What I do not understand is, what closing the stopper channel does to the anonymous goroutine that might still be running I think, when the stopper channel is closed, the below goroutine might still be running.
go func() {
result <- work(stopper)
}()
(Please correct me if I'm wrong here) I think after close(stopper)
, this goroutine will call takesTwentyMillis
(=work function) with stopper channel as its parameter. And the function will proceed and sleep for 20 milliseconds and return nil to pass to result channel. And the main() ends here, right?
I do not see what is the point of closing the stopper channel here. The takesTwentyMillis
function does not seem to use the channel within the function body anyway :(.
// in deadline_test.go within TestDeadline()
done := make(chan struct{})
err := dl.Run(func(stopper <-chan struct{}) error {
<-stopper
close(done)
return nil
})
if err != ErrTimedOut {
t.Error(err)
}
<-done
This is the part I do not understand completely. I think when dl.Run
is run, stopper channel is initialized.

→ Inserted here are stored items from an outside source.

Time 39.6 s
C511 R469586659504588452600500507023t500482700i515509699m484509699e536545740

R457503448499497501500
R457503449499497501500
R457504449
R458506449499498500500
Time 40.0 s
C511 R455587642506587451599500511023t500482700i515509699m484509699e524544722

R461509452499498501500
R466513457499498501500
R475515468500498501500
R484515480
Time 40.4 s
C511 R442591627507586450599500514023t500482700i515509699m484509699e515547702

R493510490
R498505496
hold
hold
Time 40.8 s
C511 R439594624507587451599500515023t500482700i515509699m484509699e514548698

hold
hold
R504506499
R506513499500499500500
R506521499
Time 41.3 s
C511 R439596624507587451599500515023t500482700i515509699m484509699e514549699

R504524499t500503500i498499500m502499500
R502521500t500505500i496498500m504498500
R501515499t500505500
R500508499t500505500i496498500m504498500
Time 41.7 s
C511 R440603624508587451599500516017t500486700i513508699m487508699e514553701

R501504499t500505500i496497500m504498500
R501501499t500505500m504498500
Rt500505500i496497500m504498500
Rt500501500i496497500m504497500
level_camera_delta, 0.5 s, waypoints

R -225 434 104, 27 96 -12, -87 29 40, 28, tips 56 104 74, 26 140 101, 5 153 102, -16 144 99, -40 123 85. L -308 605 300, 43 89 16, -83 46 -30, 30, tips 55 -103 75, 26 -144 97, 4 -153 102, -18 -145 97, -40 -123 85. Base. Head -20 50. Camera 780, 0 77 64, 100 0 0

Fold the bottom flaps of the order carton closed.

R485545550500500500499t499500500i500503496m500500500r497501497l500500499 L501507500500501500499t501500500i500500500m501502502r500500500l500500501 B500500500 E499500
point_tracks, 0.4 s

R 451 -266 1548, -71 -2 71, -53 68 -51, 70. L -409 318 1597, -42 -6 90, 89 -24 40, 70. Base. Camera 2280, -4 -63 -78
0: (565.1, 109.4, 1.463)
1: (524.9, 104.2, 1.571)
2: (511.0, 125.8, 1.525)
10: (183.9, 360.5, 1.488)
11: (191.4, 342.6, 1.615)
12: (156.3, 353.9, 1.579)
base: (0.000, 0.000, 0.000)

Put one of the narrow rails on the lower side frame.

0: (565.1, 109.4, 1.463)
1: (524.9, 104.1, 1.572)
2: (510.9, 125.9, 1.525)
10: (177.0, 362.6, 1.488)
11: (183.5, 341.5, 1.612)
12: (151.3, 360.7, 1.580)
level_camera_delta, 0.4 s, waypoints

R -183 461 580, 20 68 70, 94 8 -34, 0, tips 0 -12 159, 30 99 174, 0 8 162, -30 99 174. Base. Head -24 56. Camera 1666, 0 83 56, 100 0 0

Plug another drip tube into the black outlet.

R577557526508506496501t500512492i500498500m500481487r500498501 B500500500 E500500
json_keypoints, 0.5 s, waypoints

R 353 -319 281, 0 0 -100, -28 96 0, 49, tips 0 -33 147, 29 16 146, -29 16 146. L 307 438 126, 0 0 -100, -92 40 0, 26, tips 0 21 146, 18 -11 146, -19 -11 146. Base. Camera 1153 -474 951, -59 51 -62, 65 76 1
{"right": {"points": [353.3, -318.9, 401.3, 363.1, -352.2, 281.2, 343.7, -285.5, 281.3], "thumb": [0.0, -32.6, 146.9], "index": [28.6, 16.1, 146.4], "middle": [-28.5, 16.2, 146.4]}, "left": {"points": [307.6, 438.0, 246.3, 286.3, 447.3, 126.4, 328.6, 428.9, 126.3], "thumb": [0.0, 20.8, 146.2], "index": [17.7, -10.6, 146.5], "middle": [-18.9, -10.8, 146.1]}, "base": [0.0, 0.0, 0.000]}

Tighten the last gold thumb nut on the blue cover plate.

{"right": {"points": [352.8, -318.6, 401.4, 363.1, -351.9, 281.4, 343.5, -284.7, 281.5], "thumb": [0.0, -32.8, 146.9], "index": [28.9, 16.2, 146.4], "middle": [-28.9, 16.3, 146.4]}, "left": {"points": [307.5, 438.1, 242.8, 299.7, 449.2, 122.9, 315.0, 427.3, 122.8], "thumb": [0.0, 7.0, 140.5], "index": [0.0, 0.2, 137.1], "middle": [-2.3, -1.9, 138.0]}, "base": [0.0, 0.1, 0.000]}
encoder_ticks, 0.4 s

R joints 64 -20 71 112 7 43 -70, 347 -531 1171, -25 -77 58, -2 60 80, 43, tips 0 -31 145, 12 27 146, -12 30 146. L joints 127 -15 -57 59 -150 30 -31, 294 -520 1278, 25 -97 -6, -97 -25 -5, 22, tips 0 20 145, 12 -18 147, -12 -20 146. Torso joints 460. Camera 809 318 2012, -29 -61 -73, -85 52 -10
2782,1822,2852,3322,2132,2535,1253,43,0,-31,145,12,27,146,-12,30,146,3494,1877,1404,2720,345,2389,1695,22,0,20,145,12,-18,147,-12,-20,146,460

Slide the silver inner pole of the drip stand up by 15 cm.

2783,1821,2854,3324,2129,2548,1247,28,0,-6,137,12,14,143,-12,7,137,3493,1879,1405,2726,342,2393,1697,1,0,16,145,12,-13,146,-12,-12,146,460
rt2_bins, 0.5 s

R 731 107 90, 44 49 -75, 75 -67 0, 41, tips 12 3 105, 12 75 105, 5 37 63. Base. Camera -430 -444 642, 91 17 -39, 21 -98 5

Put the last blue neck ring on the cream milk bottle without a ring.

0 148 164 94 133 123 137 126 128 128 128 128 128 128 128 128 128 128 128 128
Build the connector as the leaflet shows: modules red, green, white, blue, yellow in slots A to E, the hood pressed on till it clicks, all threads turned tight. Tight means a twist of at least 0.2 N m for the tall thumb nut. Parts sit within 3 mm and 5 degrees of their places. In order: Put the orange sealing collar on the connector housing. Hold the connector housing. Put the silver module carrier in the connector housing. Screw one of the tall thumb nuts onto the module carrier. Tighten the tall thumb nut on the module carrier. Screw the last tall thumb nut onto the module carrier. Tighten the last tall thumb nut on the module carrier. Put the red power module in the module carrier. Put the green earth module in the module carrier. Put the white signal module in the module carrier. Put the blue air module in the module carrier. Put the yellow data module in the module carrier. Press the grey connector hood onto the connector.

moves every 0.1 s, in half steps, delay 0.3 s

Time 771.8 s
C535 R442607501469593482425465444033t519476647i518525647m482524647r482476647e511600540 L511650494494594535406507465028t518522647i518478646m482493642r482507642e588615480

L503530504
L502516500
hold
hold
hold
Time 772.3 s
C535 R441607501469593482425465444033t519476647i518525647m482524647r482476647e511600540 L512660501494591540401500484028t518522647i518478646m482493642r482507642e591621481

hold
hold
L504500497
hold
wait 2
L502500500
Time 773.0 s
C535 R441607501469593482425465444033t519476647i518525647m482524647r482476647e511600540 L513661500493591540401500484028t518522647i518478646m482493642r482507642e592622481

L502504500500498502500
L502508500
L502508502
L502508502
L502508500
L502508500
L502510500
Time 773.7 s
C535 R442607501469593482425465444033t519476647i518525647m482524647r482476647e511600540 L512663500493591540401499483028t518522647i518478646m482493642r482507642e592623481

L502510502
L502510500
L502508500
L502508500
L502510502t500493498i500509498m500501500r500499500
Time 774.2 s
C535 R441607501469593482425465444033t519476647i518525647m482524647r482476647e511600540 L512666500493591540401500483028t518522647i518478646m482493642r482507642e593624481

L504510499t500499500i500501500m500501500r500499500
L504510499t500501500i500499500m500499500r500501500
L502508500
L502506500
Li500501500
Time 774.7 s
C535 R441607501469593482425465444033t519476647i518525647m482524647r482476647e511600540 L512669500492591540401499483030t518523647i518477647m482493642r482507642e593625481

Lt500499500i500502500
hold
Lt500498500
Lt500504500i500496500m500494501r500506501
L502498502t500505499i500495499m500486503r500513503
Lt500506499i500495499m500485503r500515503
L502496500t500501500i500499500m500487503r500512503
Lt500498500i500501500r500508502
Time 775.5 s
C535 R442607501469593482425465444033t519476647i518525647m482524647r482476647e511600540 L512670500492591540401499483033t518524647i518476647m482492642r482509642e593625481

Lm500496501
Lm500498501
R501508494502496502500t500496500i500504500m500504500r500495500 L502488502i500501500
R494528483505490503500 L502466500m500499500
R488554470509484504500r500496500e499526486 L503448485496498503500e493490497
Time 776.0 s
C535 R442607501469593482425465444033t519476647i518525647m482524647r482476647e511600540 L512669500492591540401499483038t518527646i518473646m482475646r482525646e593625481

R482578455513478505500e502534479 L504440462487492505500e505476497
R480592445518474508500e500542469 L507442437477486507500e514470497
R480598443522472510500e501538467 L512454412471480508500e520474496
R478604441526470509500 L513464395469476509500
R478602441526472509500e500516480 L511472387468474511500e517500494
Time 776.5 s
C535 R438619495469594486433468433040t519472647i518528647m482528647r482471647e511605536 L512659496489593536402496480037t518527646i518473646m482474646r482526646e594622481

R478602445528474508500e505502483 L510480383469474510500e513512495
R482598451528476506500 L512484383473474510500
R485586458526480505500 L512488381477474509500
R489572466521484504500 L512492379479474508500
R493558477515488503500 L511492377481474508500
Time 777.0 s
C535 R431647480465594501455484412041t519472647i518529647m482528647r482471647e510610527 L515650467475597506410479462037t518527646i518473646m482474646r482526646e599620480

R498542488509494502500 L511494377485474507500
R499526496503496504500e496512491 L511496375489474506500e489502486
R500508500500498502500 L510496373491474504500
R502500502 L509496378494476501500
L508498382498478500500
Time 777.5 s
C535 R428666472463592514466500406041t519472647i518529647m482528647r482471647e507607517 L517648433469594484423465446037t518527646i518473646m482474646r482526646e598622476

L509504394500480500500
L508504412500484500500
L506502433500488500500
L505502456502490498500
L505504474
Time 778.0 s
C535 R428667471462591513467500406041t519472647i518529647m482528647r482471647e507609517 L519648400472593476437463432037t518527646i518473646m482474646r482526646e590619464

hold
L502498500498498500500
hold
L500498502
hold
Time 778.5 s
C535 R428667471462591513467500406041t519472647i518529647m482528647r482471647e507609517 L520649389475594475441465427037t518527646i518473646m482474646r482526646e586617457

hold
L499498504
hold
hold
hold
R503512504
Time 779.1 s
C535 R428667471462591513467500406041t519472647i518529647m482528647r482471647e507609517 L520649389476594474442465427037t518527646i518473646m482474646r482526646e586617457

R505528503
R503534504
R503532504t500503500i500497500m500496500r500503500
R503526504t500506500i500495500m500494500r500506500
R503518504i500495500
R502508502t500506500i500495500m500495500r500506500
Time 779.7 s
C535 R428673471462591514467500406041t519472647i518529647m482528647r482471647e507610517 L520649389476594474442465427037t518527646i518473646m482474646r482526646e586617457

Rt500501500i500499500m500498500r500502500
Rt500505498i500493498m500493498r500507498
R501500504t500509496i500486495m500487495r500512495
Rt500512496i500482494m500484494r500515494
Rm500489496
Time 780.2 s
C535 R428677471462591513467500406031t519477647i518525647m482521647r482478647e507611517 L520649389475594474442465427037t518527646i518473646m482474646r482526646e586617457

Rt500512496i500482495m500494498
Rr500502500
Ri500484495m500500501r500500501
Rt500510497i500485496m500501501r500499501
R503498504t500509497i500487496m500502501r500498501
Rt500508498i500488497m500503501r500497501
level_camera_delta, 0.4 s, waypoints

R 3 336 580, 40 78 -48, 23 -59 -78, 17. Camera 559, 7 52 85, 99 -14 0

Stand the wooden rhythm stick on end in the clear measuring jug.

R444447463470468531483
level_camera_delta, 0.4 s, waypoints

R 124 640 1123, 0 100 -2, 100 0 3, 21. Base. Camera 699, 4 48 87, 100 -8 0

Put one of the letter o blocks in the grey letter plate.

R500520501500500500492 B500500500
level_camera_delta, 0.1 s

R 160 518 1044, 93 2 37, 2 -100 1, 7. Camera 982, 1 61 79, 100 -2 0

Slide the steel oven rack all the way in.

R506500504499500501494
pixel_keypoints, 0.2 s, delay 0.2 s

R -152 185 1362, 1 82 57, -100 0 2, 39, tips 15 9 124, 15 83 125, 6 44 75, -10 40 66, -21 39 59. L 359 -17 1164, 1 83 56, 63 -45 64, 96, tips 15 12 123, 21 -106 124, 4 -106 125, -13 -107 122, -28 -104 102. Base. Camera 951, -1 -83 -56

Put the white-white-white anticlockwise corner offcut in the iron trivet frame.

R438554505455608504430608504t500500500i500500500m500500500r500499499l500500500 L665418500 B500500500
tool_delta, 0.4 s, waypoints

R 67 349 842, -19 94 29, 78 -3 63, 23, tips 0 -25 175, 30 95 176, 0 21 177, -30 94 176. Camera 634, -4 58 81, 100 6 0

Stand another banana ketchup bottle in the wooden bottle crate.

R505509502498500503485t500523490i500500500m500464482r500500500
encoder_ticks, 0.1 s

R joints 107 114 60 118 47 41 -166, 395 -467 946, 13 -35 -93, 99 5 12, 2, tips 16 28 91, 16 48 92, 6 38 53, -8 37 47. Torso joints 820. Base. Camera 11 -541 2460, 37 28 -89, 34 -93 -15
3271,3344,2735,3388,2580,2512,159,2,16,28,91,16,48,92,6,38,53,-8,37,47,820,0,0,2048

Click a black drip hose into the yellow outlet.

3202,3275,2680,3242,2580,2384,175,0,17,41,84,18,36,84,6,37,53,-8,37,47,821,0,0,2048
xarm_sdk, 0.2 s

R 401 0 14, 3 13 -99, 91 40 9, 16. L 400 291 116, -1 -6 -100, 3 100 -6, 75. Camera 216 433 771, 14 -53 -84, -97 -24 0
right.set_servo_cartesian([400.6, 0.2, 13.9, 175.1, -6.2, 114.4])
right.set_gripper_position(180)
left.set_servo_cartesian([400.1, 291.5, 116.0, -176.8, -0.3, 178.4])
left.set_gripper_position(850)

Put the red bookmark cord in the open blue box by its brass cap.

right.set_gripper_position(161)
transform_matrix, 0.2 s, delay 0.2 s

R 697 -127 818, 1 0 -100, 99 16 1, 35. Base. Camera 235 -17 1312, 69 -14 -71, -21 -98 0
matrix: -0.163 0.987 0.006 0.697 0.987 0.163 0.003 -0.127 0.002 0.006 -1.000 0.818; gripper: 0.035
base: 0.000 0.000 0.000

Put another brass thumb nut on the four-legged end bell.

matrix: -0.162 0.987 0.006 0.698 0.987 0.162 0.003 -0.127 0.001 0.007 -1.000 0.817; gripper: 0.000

But because there is no value in the stopper channel, the function call will be blocked at <-stopper
...but because I do not understand this code, I do not see why this code exists in the first place (i.e. what this code is trying to test, and how it is executed, etc).
So I understand that when Run
function in the 2nd question triggers the stopper channel to close, the worker function gets the signal. And the worker closes the done channel and returns nil.
I used delve(=go debugger) to see this, and the gdb takes me to the goroutine in deadline.go
after the line return nil
.
err := dl.Run(func(stopper <-chan struct{}) error {
<-stopper
close(done)
--> return nil
})
After typing n for stepping over to the next line, delve takes me here
go func() {
--> result <- work(stopper)
}()
And the process kind of finishes here because when I type n again the command line prompts PASS and process exits. Why does the process finishes here? The work(stopper)
seems to return nil
, which should then be passed to result channel right? But this line does not seem to execute for some reason.
I know the main goroutine, which is the Run
function, has already returned ErrTimedOut. So I guess it has something to do with this?
1st question
The use of the stopper
channel is to signal the function e.g. takesTwentyMillis
that it's deadline is reached and the caller no longer cares about its result. Usually this means that the worker function like takesTwentyMillis
should check if the stopper
channel is already closed so that it may cancel it's work. Still, checking for the stopper
channel is the worker function's choice. It may or may not check the channel.
func takesTwentyMillis(stopper <-chan struct{}) error {
for i := 0; i < 20; i++ {
select {
case <-stopper:
// caller doesn't care anymore might as well stop working
return nil
case <-time.After(time.Second): // simulating work
}
}
// work is done
return nil
}
2nd question
This part of Deadline.Run()
will close the stopper channel.
case <-time.After(d.timeout):
close(stopper)
Reading on a closed channel (<-stopper
) will return a zero value for that channel immediately. I think it's just testing for a worker function that ultimately times-out.